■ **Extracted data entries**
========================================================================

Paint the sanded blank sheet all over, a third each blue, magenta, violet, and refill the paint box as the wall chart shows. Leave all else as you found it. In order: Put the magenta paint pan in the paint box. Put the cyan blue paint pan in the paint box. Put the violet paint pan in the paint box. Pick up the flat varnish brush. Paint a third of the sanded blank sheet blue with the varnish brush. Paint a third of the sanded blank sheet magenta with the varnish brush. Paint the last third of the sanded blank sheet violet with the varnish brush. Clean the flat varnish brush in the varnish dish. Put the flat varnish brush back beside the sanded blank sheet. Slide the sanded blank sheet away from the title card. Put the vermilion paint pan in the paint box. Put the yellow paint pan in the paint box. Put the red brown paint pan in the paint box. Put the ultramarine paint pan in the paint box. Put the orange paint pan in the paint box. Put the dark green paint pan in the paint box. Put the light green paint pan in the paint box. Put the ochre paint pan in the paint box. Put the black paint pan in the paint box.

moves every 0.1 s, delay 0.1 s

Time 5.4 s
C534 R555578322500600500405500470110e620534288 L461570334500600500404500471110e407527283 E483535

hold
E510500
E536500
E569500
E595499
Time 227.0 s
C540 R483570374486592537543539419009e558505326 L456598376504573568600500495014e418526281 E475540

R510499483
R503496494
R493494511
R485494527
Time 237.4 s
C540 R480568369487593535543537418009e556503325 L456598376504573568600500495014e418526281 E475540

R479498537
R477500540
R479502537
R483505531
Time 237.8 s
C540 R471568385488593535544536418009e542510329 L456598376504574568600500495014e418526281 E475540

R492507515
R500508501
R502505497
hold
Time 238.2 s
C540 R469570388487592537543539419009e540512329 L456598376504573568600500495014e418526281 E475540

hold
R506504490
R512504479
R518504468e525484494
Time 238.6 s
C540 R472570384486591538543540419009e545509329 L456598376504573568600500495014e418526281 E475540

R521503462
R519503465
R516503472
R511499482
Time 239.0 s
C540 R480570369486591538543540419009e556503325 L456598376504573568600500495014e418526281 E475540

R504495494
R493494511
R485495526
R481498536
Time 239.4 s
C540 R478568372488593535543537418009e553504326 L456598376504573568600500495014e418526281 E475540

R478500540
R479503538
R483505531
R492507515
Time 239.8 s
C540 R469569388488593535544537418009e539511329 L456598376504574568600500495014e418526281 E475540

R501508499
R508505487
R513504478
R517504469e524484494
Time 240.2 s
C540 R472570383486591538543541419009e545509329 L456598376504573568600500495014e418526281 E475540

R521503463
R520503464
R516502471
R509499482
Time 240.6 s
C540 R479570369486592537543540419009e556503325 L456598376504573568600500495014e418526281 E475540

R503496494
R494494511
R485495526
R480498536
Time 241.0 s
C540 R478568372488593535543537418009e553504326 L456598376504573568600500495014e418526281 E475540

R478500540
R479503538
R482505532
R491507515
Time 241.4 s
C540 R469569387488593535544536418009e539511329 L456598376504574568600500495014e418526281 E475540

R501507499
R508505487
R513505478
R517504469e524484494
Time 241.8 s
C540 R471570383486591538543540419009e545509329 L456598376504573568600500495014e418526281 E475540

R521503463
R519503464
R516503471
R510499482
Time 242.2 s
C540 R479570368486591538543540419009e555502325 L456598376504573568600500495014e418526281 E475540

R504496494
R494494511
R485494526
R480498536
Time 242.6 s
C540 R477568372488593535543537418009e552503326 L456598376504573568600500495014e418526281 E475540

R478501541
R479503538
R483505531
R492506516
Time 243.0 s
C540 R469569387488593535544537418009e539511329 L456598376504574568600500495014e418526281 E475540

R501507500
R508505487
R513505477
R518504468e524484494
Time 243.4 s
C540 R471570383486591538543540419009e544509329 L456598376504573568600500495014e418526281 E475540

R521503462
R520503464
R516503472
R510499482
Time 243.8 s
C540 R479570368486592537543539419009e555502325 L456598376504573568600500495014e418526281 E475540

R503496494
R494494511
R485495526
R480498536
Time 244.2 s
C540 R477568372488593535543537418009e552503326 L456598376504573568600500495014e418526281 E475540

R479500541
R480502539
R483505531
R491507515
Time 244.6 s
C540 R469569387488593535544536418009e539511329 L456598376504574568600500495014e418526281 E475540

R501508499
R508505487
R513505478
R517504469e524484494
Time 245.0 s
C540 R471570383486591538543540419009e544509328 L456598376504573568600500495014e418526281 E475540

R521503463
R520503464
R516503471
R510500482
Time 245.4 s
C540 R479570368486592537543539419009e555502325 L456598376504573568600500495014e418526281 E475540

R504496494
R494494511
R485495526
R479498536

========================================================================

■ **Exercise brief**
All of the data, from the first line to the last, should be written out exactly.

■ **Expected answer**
Paint the sanded blank sheet all over, a third each blue, magenta, violet, and refill the paint box as the wall chart shows. Leave all else as you found it. In order: Put the magenta paint pan in the paint box. Put the cyan blue paint pan in the paint box. Put the violet paint pan in the paint box. Pick up the flat varnish brush. Paint a third of the sanded blank sheet blue with the varnish brush. Paint a third of the sanded blank sheet magenta with the varnish brush. Paint the last third of the sanded blank sheet violet with the varnish brush. Clean the flat varnish brush in the varnish dish. Put the flat varnish brush back beside the sanded blank sheet. Slide the sanded blank sheet away from the title card. Put the vermilion paint pan in the paint box. Put the yellow paint pan in the paint box. Put the red brown paint pan in the paint box. Put the ultramarine paint pan in the paint box. Put the orange paint pan in the paint box. Put the dark green paint pan in the paint box. Put the light green paint pan in the paint box. Put the ochre paint pan in the paint box. Put the black paint pan in the paint box.

moves every 0.1 s, delay 0.1 s

Time 5.4 s
C534 R555578322500600500405500470110e620534288 L461570334500600500404500471110e407527283 E483535

hold
E510500
E536500
E569500
E595499
Time 227.0 s
C540 R483570374486592537543539419009e558505326 L456598376504573568600500495014e418526281 E475540

R510499483
R503496494
R493494511
R485494527
Time 237.4 s
C540 R480568369487593535543537418009e556503325 L456598376504573568600500495014e418526281 E475540

R479498537
R477500540
R479502537
R483505531
Time 237.8 s
C540 R471568385488593535544536418009e542510329 L456598376504574568600500495014e418526281 E475540

R492507515
R500508501
R502505497
hold
Time 238.2 s
C540 R469570388487592537543539419009e540512329 L456598376504573568600500495014e418526281 E475540

hold
R506504490
R512504479
R518504468e525484494
Time 238.6 s
C540 R472570384486591538543540419009e545509329 L456598376504573568600500495014e418526281 E475540

R521503462
R519503465
R516503472
R511499482
Time 239.0 s
C540 R480570369486591538543540419009e556503325 L456598376504573568600500495014e418526281 E475540

R504495494
R493494511
R485495526
R481498536
Time 239.4 s
C540 R478568372488593535543537418009e553504326 L456598376504573568600500495014e418526281 E475540

R478500540
R479503538
R483505531
R492507515
Time 239.8 s
C540 R469569388488593535544537418009e539511329 L456598376504574568600500495014e418526281 E475540

R501508499
R508505487
R513504478
R517504469e524484494
Time 240.2 s
C540 R472570383486591538543541419009e545509329 L456598376504573568600500495014e418526281 E475540

R521503463
R520503464
R516502471
R509499482
Time 240.6 s
C540 R479570369486592537543540419009e556503325 L456598376504573568600500495014e418526281 E475540

R503496494
R494494511
R485495526
R480498536
Time 241.0 s
C540 R478568372488593535543537418009e553504326 L456598376504573568600500495014e418526281 E475540

R478500540
R479503538
R482505532
R491507515
Time 241.4 s
C540 R469569387488593535544536418009e539511329 L456598376504574568600500495014e418526281 E475540

R501507499
R508505487
R513505478
R517504469e524484494
Time 241.8 s
C540 R471570383486591538543540419009e545509329 L456598376504573568600500495014e418526281 E475540

R521503463
R519503464
R516503471
R510499482
Time 242.2 s
C540 R479570368486591538543540419009e555502325 L456598376504573568600500495014e418526281 E475540

R504496494
R494494511
R485494526
R480498536
Time 242.6 s
C540 R477568372488593535543537418009e552503326 L456598376504573568600500495014e418526281 E475540

R478501541
R479503538
R483505531
R492506516
Time 243.0 s
C540 R469569387488593535544537418009e539511329 L456598376504574568600500495014e418526281 E475540

R501507500
R508505487
R513505477
R518504468e524484494
Time 243.4 s
C540 R471570383486591538543540419009e544509329 L456598376504573568600500495014e418526281 E475540

R521503462
R520503464
R516503472
R510499482
Time 243.8 s
C540 R479570368486592537543539419009e555502325 L456598376504573568600500495014e418526281 E475540

R503496494
R494494511
R485495526
R480498536
Time 244.2 s
C540 R477568372488593535543537418009e552503326 L456598376504573568600500495014e418526281 E475540

R479500541
R480502539
R483505531
R491507515
Time 244.6 s
C540 R469569387488593535544536418009e539511329 L456598376504574568600500495014e418526281 E475540

R501508499
R508505487
R513505478
R517504469e524484494
Time 245.0 s
C540 R471570383486591538543540419009e544509328 L456598376504573568600500495014e418526281 E475540

R521503463
R520503464
R516503471
R510500482
Time 245.4 s
C540 R479570368486592537543539419009e555502325 L456598376504573568600500495014e418526281 E475540

R504496494
R494494511
R485495526
R479498536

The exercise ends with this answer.